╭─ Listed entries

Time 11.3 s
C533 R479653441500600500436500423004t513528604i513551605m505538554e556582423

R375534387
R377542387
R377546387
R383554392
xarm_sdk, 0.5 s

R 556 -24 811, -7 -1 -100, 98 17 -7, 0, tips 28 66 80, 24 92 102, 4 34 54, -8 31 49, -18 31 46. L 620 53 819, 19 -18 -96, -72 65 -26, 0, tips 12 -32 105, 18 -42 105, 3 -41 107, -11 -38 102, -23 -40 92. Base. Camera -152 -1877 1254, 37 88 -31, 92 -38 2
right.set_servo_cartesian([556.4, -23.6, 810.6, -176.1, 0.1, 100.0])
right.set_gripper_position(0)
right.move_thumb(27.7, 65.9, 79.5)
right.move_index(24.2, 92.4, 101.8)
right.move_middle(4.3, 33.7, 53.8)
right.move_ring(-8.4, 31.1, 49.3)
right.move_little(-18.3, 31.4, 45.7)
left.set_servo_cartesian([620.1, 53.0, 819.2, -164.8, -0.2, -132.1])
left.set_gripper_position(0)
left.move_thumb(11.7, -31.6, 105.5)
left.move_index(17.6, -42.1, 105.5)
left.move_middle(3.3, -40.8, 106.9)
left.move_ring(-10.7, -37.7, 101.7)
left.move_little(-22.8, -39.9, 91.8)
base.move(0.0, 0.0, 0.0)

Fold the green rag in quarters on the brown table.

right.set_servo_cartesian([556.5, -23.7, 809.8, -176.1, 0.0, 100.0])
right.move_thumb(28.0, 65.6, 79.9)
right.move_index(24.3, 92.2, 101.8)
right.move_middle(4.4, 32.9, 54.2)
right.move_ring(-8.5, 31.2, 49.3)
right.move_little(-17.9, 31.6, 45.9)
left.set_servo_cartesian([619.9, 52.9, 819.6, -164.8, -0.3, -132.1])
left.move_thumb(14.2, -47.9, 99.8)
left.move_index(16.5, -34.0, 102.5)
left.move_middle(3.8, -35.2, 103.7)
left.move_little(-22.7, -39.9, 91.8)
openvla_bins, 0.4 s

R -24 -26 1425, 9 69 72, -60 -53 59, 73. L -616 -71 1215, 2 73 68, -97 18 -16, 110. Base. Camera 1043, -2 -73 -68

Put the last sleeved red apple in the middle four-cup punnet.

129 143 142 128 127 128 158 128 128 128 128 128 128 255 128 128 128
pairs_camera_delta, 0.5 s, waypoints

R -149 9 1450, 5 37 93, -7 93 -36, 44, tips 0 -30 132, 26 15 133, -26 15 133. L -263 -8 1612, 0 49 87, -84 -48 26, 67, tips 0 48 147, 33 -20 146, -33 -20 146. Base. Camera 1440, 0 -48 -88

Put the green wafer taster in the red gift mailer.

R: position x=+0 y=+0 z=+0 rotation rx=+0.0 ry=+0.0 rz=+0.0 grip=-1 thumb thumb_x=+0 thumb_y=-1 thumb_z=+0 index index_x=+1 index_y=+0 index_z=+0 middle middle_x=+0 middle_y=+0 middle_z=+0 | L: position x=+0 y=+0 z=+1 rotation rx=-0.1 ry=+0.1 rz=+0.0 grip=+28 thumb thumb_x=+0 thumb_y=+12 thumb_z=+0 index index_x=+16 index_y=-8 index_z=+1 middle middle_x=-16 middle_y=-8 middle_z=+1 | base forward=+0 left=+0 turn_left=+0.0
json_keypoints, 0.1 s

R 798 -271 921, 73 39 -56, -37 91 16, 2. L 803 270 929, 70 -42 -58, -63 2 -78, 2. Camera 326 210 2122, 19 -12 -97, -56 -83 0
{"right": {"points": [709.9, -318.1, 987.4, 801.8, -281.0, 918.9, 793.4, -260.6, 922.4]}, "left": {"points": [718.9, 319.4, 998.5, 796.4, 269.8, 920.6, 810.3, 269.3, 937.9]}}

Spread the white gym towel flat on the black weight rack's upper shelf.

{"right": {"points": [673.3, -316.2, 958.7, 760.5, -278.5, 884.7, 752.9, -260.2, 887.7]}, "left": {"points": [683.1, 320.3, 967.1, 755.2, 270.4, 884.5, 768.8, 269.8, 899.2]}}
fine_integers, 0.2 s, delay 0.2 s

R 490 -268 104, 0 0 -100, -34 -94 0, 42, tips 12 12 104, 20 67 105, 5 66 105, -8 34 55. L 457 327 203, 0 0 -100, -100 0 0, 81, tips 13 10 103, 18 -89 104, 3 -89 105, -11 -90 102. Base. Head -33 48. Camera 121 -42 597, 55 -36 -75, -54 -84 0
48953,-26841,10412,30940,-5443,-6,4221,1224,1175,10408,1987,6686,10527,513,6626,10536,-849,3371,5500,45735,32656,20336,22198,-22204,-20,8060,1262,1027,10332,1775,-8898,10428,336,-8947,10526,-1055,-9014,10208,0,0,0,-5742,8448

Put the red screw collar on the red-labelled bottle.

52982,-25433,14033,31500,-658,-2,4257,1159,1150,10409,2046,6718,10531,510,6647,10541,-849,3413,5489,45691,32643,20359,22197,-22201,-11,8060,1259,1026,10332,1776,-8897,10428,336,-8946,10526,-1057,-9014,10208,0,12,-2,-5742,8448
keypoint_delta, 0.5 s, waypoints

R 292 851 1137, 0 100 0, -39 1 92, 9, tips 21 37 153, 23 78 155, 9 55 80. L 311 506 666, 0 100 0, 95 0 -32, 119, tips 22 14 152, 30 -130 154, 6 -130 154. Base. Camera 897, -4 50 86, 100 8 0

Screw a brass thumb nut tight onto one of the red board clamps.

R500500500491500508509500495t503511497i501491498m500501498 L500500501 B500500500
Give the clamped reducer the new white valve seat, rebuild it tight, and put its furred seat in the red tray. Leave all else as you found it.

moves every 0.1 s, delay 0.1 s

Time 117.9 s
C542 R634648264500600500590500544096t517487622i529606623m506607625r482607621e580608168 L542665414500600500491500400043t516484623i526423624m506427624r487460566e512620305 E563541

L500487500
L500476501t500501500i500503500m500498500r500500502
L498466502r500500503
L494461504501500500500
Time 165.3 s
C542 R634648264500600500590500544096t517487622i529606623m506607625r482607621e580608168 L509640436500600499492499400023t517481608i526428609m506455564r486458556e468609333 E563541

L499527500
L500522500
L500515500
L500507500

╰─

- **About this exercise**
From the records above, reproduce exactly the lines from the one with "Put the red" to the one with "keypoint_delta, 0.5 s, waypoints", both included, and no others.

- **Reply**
Put the red screw collar on the red-labelled bottle.

52982,-25433,14033,31500,-658,-2,4257,1159,1150,10409,2046,6718,10531,510,6647,10541,-849,3413,5489,45691,32643,20359,22197,-22201,-11,8060,1259,1026,10332,1776,-8897,10428,336,-8946,10526,-1057,-9014,10208,0,12,-2,-5742,8448
keypoint_delta, 0.5 s, waypoints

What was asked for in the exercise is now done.